Jenesco and Murovitch, who had been disputing in a corner of the studio, walked over and offered a belated introduction.

“Sorry to interrupt love scene, but maybe you do not know names of each other,” said Murovitch in his deliberate, shattered English. “Names tell people how much like nothing they are. But maybe both of you want to be somebody, in which case it is wise to pity you.”

“You have a crudely spontaneous imagination—it spies love scenes and vacuums with a truly lumbering swiftness,” said Carl, annoyed at the interruption.

Murovitch laughed—he had made a religion of giving and receiving heavy blows and it made an excellent screen for his inner timidities.

“I like your frankness.
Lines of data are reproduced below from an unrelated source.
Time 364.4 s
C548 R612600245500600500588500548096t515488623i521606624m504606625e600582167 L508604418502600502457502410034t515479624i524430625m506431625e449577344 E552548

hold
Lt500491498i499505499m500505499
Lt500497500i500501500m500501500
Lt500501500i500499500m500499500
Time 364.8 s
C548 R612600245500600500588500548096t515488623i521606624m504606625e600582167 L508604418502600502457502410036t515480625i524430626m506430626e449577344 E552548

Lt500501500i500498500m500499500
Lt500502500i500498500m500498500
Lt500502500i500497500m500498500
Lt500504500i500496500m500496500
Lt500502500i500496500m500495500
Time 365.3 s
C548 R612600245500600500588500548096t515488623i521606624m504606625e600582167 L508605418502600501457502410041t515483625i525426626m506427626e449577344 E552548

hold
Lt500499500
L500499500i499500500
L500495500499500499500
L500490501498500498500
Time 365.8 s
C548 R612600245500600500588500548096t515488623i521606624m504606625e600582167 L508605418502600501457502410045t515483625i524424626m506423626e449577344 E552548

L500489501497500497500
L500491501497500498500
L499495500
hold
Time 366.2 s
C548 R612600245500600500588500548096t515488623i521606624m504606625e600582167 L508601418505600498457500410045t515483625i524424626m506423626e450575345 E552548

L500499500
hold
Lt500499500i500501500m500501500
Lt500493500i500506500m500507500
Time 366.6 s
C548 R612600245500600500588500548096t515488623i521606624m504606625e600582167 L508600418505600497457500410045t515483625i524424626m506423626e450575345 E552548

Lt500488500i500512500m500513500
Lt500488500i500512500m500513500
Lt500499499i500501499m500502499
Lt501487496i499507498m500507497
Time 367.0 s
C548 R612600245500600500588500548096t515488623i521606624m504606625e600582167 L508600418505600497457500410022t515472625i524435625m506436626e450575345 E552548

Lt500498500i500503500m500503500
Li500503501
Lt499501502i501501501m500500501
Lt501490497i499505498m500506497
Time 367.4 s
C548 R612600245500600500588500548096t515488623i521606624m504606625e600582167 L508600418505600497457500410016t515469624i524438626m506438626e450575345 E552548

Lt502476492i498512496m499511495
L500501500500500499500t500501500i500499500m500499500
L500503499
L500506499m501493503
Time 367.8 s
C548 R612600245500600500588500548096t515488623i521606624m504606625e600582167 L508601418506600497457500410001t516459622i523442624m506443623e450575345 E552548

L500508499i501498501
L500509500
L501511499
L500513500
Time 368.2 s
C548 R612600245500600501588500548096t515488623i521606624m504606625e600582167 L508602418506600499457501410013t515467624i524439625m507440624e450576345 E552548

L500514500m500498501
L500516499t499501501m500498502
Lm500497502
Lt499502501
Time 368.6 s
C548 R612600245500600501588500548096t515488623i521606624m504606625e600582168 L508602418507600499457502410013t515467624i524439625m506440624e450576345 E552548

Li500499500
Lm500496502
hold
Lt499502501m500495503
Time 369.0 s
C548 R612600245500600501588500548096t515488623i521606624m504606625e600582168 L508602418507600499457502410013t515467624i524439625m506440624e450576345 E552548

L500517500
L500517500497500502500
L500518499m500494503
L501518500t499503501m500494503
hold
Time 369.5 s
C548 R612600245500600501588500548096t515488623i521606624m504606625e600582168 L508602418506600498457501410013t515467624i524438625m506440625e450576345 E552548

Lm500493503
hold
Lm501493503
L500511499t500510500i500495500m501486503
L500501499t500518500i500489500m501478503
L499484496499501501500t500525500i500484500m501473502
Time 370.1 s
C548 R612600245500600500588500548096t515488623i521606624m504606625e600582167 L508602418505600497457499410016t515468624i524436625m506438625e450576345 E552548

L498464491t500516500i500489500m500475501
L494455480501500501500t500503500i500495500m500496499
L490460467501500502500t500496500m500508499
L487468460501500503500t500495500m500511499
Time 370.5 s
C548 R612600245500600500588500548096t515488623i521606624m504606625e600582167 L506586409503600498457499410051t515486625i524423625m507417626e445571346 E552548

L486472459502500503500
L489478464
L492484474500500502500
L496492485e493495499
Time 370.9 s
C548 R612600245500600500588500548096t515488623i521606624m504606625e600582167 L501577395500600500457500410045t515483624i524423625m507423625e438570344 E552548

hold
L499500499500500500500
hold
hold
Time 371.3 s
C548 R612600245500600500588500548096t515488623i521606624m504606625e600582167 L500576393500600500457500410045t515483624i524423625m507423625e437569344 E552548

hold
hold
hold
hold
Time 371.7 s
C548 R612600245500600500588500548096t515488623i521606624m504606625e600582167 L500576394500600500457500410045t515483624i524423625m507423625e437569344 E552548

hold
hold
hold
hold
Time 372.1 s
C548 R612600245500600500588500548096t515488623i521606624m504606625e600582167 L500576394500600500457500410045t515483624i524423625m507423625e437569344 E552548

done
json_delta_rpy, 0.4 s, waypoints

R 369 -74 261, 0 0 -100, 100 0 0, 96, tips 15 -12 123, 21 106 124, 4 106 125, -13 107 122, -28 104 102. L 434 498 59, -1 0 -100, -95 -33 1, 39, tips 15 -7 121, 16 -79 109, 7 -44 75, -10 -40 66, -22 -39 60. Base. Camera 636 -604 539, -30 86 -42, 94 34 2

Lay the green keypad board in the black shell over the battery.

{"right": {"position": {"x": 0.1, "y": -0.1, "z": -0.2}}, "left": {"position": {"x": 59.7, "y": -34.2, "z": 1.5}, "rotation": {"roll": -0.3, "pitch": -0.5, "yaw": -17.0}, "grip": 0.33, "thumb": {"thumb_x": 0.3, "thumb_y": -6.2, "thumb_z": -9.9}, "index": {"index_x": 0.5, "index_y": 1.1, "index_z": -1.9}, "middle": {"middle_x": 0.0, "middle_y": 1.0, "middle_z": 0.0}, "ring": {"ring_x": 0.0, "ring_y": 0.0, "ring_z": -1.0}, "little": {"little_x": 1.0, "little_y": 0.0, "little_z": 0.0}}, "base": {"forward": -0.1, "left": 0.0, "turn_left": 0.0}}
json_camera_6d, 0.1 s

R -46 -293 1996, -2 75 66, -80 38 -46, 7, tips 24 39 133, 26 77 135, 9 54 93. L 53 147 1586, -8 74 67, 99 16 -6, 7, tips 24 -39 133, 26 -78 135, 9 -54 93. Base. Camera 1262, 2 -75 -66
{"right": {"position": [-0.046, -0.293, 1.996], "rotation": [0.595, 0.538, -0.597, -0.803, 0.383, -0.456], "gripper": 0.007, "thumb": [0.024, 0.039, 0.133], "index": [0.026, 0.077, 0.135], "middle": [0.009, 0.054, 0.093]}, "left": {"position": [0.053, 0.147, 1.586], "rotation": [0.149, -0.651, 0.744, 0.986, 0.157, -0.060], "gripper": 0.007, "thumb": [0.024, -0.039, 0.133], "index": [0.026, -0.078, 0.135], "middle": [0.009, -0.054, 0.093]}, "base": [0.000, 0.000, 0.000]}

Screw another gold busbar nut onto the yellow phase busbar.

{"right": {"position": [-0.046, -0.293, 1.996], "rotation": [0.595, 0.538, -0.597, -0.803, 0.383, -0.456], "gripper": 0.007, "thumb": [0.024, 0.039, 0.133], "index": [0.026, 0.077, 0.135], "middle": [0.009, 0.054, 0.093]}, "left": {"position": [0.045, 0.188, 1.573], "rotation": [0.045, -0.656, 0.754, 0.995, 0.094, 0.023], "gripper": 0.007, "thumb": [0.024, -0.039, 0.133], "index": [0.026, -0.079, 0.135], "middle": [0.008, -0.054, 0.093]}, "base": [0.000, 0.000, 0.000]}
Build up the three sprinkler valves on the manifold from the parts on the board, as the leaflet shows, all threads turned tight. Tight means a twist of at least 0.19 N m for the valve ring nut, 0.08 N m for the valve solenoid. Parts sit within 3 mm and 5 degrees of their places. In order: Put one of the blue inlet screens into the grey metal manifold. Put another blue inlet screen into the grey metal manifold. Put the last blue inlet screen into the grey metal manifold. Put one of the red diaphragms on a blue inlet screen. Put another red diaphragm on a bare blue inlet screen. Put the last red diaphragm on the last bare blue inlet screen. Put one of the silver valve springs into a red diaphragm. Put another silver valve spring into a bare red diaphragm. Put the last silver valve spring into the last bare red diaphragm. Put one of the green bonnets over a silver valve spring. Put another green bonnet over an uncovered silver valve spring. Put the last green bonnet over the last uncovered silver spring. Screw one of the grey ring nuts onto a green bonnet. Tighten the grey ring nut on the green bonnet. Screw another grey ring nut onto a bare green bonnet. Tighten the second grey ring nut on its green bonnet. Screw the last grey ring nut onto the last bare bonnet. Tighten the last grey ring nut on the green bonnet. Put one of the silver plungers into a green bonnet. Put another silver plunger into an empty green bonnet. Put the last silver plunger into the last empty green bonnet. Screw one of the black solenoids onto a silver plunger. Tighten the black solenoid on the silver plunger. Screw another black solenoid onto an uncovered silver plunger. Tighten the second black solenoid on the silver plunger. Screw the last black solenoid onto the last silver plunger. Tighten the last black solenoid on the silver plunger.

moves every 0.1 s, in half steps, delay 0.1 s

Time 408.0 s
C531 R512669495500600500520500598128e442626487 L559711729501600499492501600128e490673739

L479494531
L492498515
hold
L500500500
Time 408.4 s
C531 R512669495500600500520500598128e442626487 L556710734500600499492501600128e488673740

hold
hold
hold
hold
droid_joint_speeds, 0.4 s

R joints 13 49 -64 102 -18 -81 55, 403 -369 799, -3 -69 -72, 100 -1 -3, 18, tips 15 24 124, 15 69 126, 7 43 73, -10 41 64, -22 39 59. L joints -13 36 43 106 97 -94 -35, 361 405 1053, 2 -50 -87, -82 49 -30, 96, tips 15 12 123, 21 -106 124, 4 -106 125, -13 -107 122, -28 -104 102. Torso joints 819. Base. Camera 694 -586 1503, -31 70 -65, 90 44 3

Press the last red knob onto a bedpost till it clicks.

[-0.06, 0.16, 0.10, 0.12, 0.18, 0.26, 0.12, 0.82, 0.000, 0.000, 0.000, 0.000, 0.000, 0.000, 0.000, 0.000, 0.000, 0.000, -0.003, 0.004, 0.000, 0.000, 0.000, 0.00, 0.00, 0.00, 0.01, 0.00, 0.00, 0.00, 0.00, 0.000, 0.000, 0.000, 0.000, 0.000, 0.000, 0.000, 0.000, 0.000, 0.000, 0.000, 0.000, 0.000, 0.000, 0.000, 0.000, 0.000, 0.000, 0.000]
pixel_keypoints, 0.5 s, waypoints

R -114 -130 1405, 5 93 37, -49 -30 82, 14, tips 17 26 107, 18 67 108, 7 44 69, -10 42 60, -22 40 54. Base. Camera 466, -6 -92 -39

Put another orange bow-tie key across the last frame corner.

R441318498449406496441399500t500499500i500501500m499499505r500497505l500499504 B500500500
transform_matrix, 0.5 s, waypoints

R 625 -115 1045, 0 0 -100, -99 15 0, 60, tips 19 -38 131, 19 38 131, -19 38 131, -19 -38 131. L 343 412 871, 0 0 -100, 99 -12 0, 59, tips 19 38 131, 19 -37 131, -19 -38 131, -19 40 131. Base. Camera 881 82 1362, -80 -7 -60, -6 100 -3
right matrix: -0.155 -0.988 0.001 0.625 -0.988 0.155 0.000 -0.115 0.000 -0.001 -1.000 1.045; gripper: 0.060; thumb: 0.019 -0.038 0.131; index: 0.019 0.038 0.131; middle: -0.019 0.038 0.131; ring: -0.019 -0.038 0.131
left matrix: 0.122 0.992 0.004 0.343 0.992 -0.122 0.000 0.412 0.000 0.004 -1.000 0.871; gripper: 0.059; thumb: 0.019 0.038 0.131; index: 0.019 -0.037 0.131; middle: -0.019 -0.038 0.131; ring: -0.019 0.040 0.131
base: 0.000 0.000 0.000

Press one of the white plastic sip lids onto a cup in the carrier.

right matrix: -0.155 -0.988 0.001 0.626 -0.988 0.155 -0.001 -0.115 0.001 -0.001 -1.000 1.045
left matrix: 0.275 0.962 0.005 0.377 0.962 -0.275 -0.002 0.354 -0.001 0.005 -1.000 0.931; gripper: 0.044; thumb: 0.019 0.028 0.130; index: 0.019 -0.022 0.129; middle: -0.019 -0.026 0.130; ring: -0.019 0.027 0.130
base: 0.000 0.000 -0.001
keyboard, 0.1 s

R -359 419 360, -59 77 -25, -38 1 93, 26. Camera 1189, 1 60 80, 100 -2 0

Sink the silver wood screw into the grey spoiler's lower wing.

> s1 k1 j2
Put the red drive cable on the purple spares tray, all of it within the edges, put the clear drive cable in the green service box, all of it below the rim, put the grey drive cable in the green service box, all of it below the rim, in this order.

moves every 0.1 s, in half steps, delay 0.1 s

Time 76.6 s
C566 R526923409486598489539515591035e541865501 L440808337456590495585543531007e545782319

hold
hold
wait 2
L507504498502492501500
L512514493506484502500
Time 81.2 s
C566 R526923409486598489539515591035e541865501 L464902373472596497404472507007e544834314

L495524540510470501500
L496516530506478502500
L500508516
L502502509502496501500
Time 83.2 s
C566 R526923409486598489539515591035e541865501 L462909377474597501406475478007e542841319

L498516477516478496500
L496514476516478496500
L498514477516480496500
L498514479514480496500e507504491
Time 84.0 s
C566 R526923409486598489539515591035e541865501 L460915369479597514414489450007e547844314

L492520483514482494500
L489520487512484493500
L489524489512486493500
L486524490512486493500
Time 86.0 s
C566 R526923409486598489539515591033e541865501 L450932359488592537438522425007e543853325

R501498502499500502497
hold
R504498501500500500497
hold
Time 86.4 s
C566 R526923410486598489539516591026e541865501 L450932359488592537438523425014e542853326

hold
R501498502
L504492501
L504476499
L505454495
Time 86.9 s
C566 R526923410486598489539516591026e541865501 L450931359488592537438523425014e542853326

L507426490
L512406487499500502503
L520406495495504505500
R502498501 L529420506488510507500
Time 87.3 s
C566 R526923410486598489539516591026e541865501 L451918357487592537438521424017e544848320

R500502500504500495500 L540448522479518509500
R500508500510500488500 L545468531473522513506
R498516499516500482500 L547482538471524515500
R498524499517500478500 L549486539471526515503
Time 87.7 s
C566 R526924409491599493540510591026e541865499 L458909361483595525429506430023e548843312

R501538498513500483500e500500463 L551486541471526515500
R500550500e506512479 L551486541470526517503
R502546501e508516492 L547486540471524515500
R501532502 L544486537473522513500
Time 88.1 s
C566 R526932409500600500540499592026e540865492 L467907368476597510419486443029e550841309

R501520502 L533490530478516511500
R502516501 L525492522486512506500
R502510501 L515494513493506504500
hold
It reminds me of a heavy negro. It’s black and excited,” said Olga.

“Felman’s complexion is a little dirty itself,” said Murovitch, defiling his saint-like face with a prearranged grin.

As Carl and Olga walked to the studio where she was living with a woman friend, she told him some of the immediate facts of her life, as though clearing away an opaquely intruding rubbish.

“I’m working now as a waitress in a little cafeteria on Winthrop street. Eight in the morning to three in the afternoon. Two afternoons a week off. These burns on my hands come from the hot coffee. On the two afternoons I write poetry. My body, you see, passes into a less visible conduct, and thoughts rattle more effectively than china cups. Then, on the next morning, I am forced to recollect that life is in a continual conspiracy to prevent this transformation of manners. The plates are once more held up. Beans and roast beef refuse to betray the secret.”

They had reached the studio and were seated opposite to each other.

“And I work every morning in a tobacco shop,” said Carl. “Since life works with ravishing incongruities, everything there should be burned except the cigars. Meditating on this, I am able to wait more peacefully on the customers. Cringing sounds slip from my lips. ‘Yes, MacLane will win the next fight and the weather is terrible.’ Strange, twisted little payments of sound. Life clinks them in his empty purse.”

“Be romantic—make it the brave bow to an indelicate dream,” said Olga.

“A background of colored compensations? They, too, are endurable if you don’t turn your head too often.”

The adventure of stealing from a cautious world to an alcove of unguarded expression changed their physical desires into brightly unheeded guests lurking just outside of their longing to talk to each other. When their hands touched at last, they laughed at the minute surprise tendered by their flesh. They became two secret isolations examining a velvet hallucination of fusion. Their bodies touched while investigating this enticing dream.